The main class that is used in this framework is `TorchBringerAgent`, implemented in `servers/`. The gRPC server has an interface very similar to it.

### TorchBringerAgent
| Method | Parameters | Explanation |
|---|---|---|
| initialize() | config: dict | Initializes the agent according to the config. Read the config section for information on formatting |
| step() | state: Tensor, reward: Tensor, terminal: bool | Performs an optimization step and returns the selected action for this  |

### gRPC interface
Note that there is a client implemented in `servers/grpc/torchbringer_grpc_client.py` that has the exact same interface as `TorchBringerAgent`. This reference is mostly meant for building clients in other programming languages.
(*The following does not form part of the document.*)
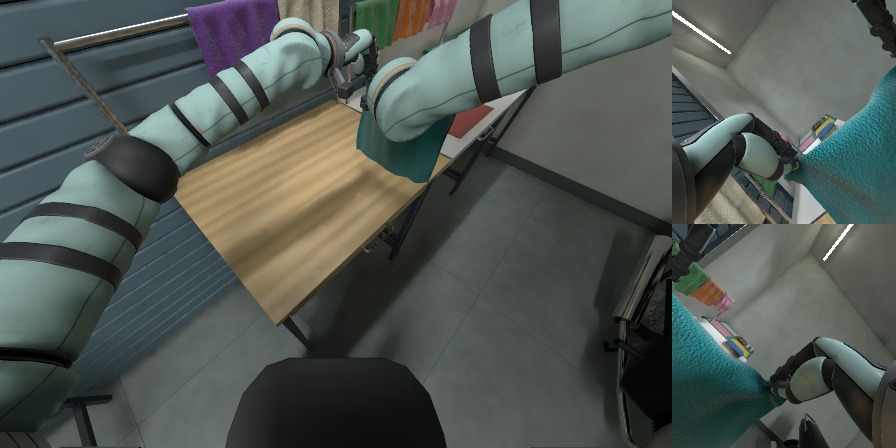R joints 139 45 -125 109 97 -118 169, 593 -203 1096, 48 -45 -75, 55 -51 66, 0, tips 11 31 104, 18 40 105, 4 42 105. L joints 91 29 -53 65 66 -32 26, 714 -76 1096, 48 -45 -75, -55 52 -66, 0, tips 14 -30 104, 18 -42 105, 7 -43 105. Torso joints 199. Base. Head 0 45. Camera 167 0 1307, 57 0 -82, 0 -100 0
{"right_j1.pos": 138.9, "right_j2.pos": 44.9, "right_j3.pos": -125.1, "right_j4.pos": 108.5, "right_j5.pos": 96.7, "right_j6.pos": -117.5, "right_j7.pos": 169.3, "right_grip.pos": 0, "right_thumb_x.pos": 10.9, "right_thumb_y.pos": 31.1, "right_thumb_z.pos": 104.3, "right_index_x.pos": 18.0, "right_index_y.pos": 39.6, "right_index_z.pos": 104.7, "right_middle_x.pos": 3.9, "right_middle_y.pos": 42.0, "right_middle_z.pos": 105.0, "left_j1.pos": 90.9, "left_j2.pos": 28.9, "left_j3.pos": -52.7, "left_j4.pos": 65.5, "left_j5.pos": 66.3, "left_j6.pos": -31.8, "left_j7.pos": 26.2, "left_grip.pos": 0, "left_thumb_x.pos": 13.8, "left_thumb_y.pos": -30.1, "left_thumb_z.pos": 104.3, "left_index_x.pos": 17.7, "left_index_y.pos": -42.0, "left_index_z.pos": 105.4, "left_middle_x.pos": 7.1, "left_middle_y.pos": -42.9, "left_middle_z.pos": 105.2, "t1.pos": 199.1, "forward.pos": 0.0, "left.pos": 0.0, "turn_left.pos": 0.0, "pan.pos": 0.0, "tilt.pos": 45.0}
| Method | Parameters | Explanation |
|---|---|---|
| initialize() | config: string | Accepts a serialized config dict |
| step() | state: Matrix(dimensions list[int], value: list[float]), reward: float, terminal: bool | State should be given as a flattened matrix, action is returned the same way  |

### Socket interface
Note that there is a client implemented in `servers/socket/torchbringer_socket_client.py` that has the exact same interface as `TorchBringerAgent`. This reference is mostly meant for building clients in other programming languages.
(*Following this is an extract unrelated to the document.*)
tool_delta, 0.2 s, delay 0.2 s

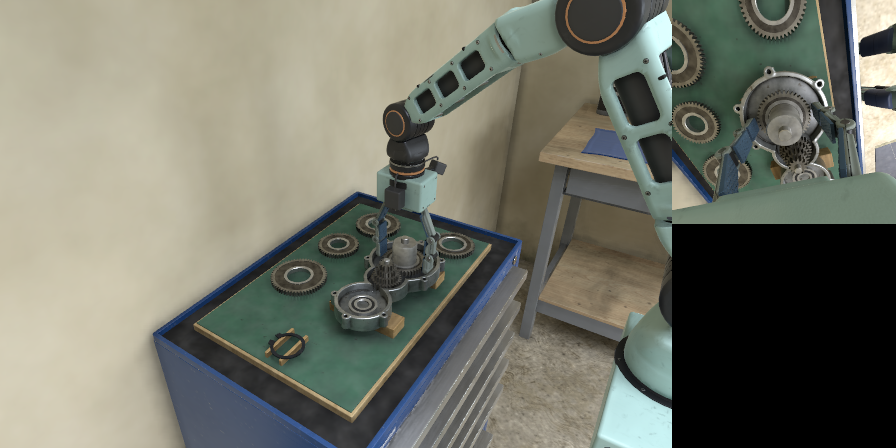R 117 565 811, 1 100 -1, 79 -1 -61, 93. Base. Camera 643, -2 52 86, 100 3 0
Servers expect to receive a JSON string containing the field "method" for specifying the method by name as well as other parameters depending on the method. After being called, server will return a response in the form of another JSON string

| Method | Parameters | Explanation | Returns |
|---|---|---|---|
| "initialize" | config: JSON object | Accepts a serialized config dict | Information in the form {"info": string} |
| step() | state: list, reward: float, terminal: bool | The current percept from which to act | The action to take in the form {"action": list} |

## Config formatting
The config file is a dictionary that specifies the behavior of the agent. The RL implementation is specified by the value of the key "type". It also accepts a variety of other arguments depending on the imeplementation type.

Currently supported implementations are `dqn`.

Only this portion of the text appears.